Facebook has said publicly that it wants to make the experience of consuming content online more seamless. News articles on Facebook are currently linked to the publisher’s own website, and open in a web browser, typically taking about eight seconds to load. Facebook thinks that this is too much time, especially on a mobile device, and that when it comes to catching the roving eyeballs of readers, milliseconds matter.

But as one of the article’s coauthors acknowledges, speed and seamlessness are hardly the driving factors here. The real issue is this: Facebook has far better data about individual users than any publisher has, and it wants to keep its users on Facebook. At one level, that data edge should enable it to charge higher rates to advertisers. But on another, Facebook’s audience is — by nature of its including a nontrivial share of all humanity — the definition of an undifferentiated, programmatic ad base, and premium publishers like (say) The New York Times should be able to outstrip it on a CPM basis.

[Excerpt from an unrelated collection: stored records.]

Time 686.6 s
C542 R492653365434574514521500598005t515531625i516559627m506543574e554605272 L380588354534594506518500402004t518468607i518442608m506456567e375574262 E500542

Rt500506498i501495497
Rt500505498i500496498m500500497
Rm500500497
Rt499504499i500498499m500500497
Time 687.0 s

Facebook controls a huge share of the traffic publishers get — 40 percent or more in many cases. Combine that with the appification of people’s online life — the retreat from the open web toward a few social-media icons on your phone’s home screen — and you start to get at the motivations here. Facebook has fallen into the role of audience gatekeeper for many publishers, and it’s offering (!) to optimize that relationship. Or at least not to screw it up:

And if Facebook pushes beyond the experimental stage and makes content hosted on the site commonplace, those who do not participate in the program could lose substantial traffic — a factor that has played into the thinking of some publishers. Their articles might load more slowly than their competitors’, and over time readers might avoid those sites.

And just as Facebook has changed its news feed to automatically play videos hosted directly on the site, giving them an advantage compared with videos hosted on YouTube, it could change the feed to give priority to articles hosted directly on its site.

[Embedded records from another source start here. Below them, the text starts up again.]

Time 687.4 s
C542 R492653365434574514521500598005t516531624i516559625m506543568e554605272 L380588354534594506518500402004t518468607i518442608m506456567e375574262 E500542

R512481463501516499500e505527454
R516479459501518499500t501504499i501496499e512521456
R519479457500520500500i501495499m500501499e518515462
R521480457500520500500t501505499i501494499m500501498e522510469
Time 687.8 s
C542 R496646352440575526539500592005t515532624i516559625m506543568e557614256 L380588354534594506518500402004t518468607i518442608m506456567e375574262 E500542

I’ll have more to say about this later this week, but in general, the idea of distributed content argues that publishers should be more comfortable putting their content on platforms they don’t control. But Facebook isn’t just another platform. It’s dominant in a way no other platform is, which makes it understandable that publishers might be weighing the cost-benefit — or control-benefit — analysis differently than it does for, oh, WhatsApp or Snapchat.

The game for traditional publishers now is all about short-term/long-term tradeoffs. Of course, in the long run, you want to control the customer and advertiser relationships. But today, in 2015, Facebook controls a large share of your audience and has user data you have no hope of matching. Is it worth the tradeoff to get extra Facebook dollars today in exchange for a little of your independence tomorrow? I suspect it might be, in the narrow short term, a net positive for some publishers, especially those with no hope of charging for their content. But it’s also the sort of decision that one might look back on in a few years as the moment you got swindled.